On 22 Feb 2017, at 17.07, KT Walrus kevin@my.walr.us wrote:
I have seen proposals for a new client protocol called JMAP that seem to be all about running a mail server at scale like an NGINX https web server can scale. That got me thinking about wether there is anything fundamental about IMAP that causes it to be difficult to scale. After looking into Dovecot’s current IMAP implementation, I think the approach was taken that fundamentally would have scaling issues (as in, one backend process per IMAP session). I see a couple years ago, work was done to “migrate” idling IMAP sessions to a single process that “remembers” the state of the IMAP session and can restore it back to a backend process when the idling is done.

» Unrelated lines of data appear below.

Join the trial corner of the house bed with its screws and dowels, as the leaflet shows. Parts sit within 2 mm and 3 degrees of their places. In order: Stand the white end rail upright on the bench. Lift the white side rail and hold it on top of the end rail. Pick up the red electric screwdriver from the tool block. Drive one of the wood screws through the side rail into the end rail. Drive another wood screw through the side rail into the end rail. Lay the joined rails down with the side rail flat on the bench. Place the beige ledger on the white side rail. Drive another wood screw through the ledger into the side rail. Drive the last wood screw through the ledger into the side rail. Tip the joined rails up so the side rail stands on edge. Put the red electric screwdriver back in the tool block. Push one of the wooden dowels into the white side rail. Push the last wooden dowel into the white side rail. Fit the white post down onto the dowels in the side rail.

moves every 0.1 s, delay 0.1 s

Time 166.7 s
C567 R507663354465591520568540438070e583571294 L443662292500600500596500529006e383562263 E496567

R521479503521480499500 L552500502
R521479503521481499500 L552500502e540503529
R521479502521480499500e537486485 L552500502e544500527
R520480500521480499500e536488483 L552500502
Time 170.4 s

But, the only estimate that I have read about the “migrate idling” is that you are likely to see only a 20% reduction of the number of concurrent processes you need if you are running at 50,000 IMAP sessions per mail server. 20% reduction is not nearly enough of a benefit for scale. I would need to see at least an order of magnitude improvement to scale (and hopefully, several orders of magnitude).
My long-term plans are something like this:
imap-hibernate process can be used more aggressively. Not necessarily even for just IDLEing sessions, but for any session that isn't actively being used. And actually if the server is too busy, even active sessions could be hibernated. That would be somewhat similar to cooperative multitasking. When this is done, you can think of the current imap processes as the worker processes.
More state will be transferred to imap-hibernate process, so it can perform simpler commands without recreating the IMAP process. For example STATUS replies can be returned from cached state as long as it hasn't actually changed.
imap-hibernate is currently tracking changed state via inotify (etc.) This mostly work, but it's also unnecessarily sometimes waking up. For example just because one IMAP session performed a FETCH that added something to dovecot.index.cache, it doesn't mean that there are any real changes. We'll need some mail plugin that notifies imap-hibernate process when some real change has happened.
Hibernated sessions can even be moved away entirely from backends into IMAP proxies. The IMAP proxy can then reconnect to backend to re-establish the session. This allows even switching backends entirely, as long as the storage is shared. This requires that backends notify the proxy whenever something changes to the user, which is mostly a continuation of the previous item (just TCP notification instead of UNIX socket notification).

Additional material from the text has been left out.